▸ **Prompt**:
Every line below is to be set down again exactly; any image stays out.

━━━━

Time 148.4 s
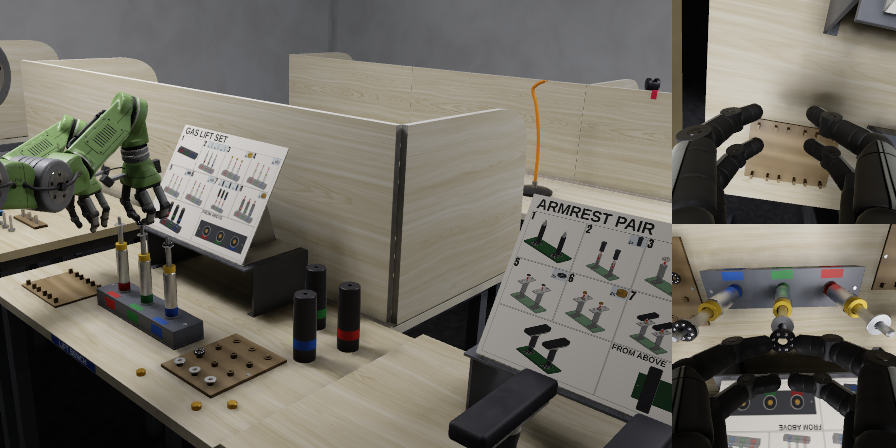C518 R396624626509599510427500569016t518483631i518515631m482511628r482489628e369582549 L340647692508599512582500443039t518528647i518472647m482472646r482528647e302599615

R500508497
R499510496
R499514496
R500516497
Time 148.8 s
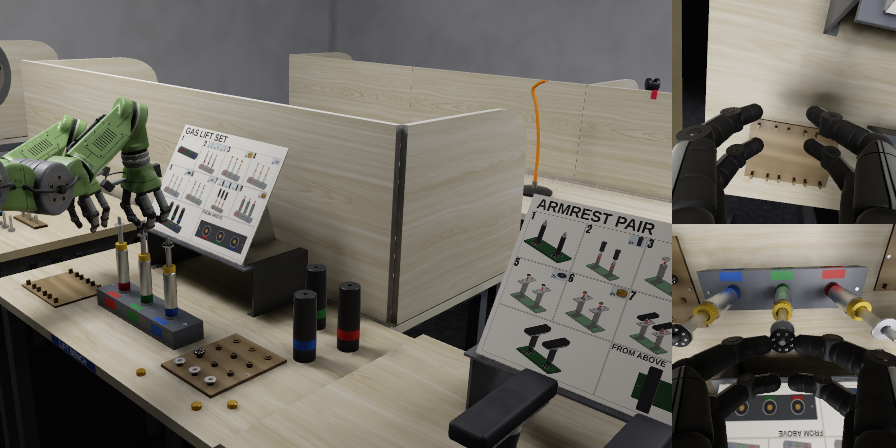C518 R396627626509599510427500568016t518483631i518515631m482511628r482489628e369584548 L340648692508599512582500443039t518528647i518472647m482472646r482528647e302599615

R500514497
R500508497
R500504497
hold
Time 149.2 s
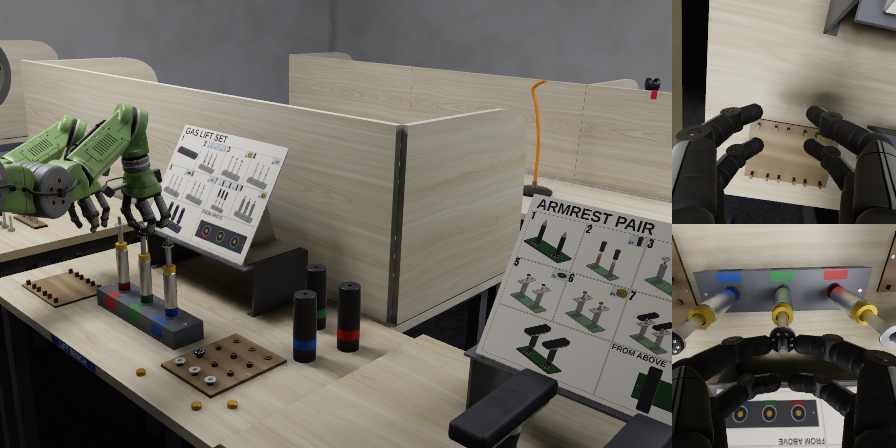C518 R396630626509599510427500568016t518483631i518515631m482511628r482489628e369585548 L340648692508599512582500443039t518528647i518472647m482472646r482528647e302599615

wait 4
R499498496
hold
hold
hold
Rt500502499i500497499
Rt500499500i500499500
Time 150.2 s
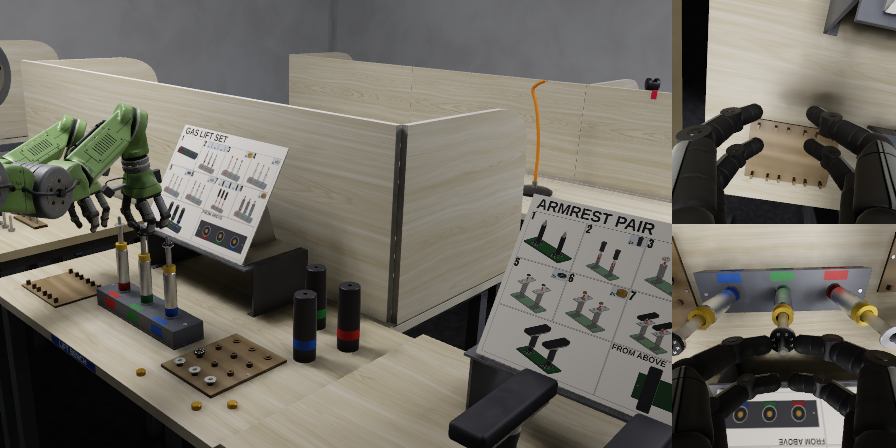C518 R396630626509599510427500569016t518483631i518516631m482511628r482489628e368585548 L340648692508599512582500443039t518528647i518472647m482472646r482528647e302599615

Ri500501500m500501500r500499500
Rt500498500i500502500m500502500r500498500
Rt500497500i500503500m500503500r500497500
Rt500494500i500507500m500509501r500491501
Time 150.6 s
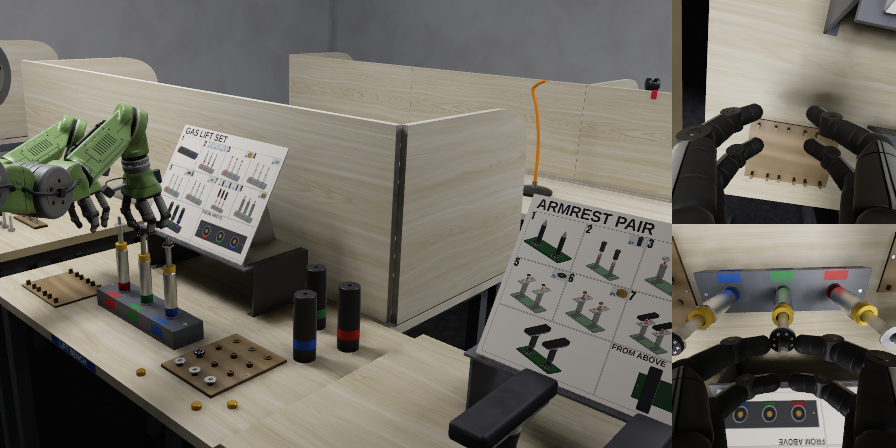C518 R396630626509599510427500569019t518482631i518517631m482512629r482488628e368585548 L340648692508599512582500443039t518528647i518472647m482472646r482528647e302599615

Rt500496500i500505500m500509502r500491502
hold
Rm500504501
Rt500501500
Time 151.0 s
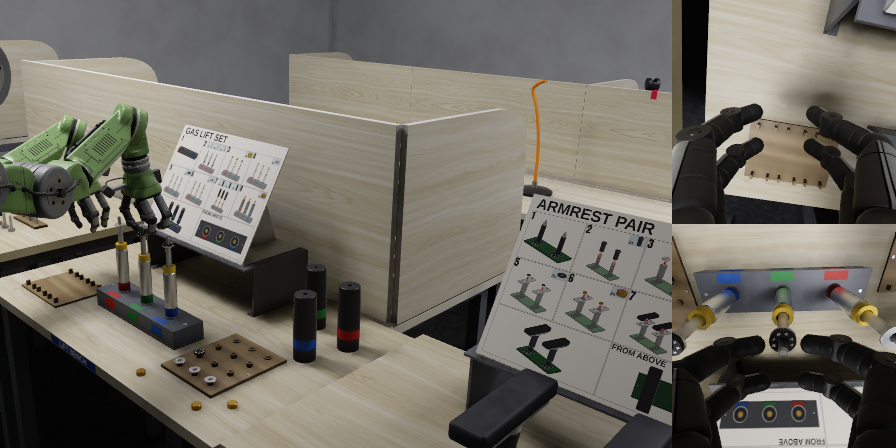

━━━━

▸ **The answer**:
Time 148.4 s
C518 R396624626509599510427500569016t518483631i518515631m482511628r482489628e369582549 L340647692508599512582500443039t518528647i518472647m482472646r482528647e302599615

R500508497
R499510496
R499514496
R500516497
Time 148.8 s
C518 R396627626509599510427500568016t518483631i518515631m482511628r482489628e369584548 L340648692508599512582500443039t518528647i518472647m482472646r482528647e302599615

R500514497
R500508497
R500504497
hold
Time 149.2 s
C518 R396630626509599510427500568016t518483631i518515631m482511628r482489628e369585548 L340648692508599512582500443039t518528647i518472647m482472646r482528647e302599615

wait 4
R499498496
hold
hold
hold
Rt500502499i500497499
Rt500499500i500499500
Time 150.2 s
C518 R396630626509599510427500569016t518483631i518516631m482511628r482489628e368585548 L340648692508599512582500443039t518528647i518472647m482472646r482528647e302599615

Ri500501500m500501500r500499500
Rt500498500i500502500m500502500r500498500
Rt500497500i500503500m500503500r500497500
Rt500494500i500507500m500509501r500491501
Time 150.6 s
C518 R396630626509599510427500569019t518482631i518517631m482512629r482488628e368585548 L340648692508599512582500443039t518528647i518472647m482472646r482528647e302599615

Rt500496500i500505500m500509502r500491502
hold
Rm500504501
Rt500501500
Time 151.0 s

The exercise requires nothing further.